Michigan: Toyota Motor Corp led carmakers reporting declining US sales in January, as an industry aiming for another record year maintains hefty spending on incentives to keep consumers coming to showrooms.
Deliveries fell about 11 percent for both Toyota and Fiat Chrysler Automobiles NV. Sales also dropped for General Motors Co and Ford Motor Co, while Japan’s Nissan Motor Co and Honda Motor Co reported gains.
Carmakers spent about $645 more per vehicle on discounts, about $3,635 on average in January, according to ALG, which projects car and truck resale values. The industry relied on rich incentive offers and deliveries to fleet customers including rental-car companies last year on the way to a seventh straight year of expansion. Strong demand for pricier pickups and sport utility vehicles should ensure automakers will still manage to keep profits rolling.
“There is certainly weakness to start off the year,” Jeff Schuster, senior vice president of forecasting for LMC Automotive, said by phone. “It’s not unexpected given the overheating of sales, thanks to incentives in December.”
Auto sales probably slowed in January to a seasonally adjusted annualised rate of about 17.3 million vehicles, according to the average of 11 analyst estimates, from 17.9 million a year earlier. The pace was 18.4 million in December, the best in more than a decade. GM said the light vehicle sales rate may have been 17.6 million in January in an e-mailed statement Wednesday. Ford predicted a pace in the low- to mid-17 million range, including medium- and heavy-duty trucks, on a conference call with analysts and reporters.

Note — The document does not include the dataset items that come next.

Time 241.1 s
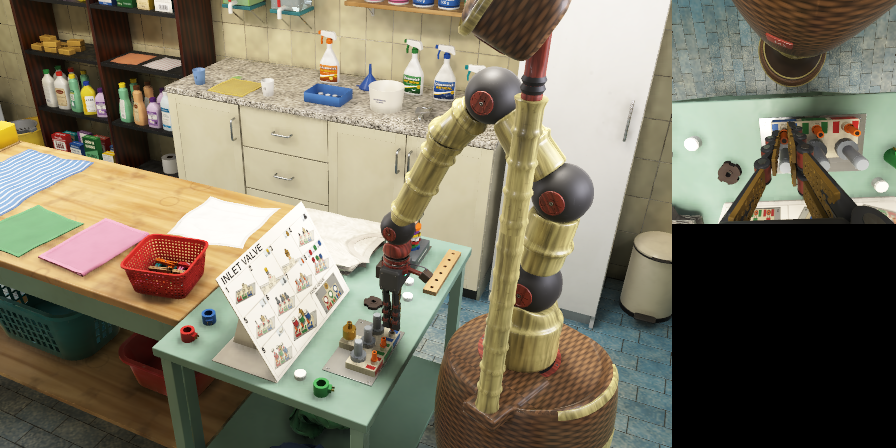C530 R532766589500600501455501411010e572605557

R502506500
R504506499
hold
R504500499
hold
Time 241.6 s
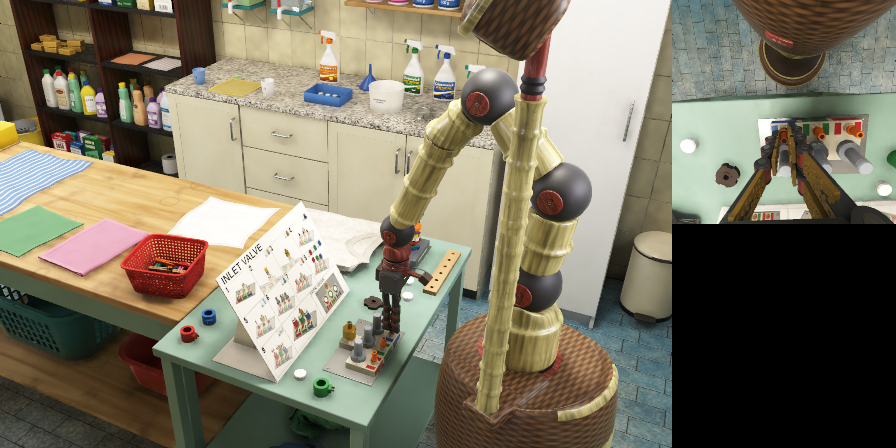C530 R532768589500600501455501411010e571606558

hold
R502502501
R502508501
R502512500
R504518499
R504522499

“This is still a healthy level of sales,” said Michelle Krebs, senior analyst with car-shopping website Autotrader.com. “The year is opening with a bit of a hangover because of the extreme discounts we saw in December. It’s taking more incentives to move the metal.”
The biggest gainer among major automakers will probably be Volkswagen AG, which reported a 15 percent jump for combined sales of VW and Audi models, as the German automaker rebounds amid a diesel model buyback programme.

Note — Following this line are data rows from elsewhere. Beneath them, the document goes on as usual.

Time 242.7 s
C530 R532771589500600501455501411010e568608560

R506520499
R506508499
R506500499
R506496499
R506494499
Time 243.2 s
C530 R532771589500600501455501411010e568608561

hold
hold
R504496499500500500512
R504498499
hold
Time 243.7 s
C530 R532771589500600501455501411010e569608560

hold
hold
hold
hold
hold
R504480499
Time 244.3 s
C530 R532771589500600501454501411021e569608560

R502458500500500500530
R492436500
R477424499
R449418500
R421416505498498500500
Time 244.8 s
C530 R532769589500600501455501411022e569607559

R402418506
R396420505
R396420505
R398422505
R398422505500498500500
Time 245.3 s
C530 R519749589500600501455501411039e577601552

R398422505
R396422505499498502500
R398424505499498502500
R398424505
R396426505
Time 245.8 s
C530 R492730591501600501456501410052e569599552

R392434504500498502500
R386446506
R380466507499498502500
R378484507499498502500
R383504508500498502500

Deliveries of Ford’s F-Series, which is coming off the 40th consecutive year as the best-selling truck in the US, climbed about 13 percent last month.
Nissan’s Rogue, which displaced the Altima sedan as the company’s UStop-seller last year for the first time, surged 46 percent in January.
Ram pickup deliveries rose 3.7 percent, blunting the impact of Fiat Chrysler ending sedan production at two US plants.
GM said it set a new January record for average transaction prices as it dialed back spending on incentives.